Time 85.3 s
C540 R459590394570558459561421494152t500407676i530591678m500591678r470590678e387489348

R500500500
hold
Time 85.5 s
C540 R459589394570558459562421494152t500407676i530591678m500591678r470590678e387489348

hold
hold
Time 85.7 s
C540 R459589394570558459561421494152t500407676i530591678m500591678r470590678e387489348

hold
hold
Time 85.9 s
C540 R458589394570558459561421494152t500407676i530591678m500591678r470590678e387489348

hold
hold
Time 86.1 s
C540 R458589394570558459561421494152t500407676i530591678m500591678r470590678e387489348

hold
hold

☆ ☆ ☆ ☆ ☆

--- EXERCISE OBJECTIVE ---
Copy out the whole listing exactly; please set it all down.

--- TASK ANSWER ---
Time 85.3 s
C540 R459590394570558459561421494152t500407676i530591678m500591678r470590678e387489348

R500500500
hold
Time 85.5 s
C540 R459589394570558459562421494152t500407676i530591678m500591678r470590678e387489348

hold
hold
Time 85.7 s
C540 R459589394570558459561421494152t500407676i530591678m500591678r470590678e387489348

hold
hold
Time 85.9 s
C540 R458589394570558459561421494152t500407676i530591678m500591678r470590678e387489348

hold
hold
Time 86.1 s
C540 R458589394570558459561421494152t500407676i530591678m500591678r470590678e387489348

hold
hold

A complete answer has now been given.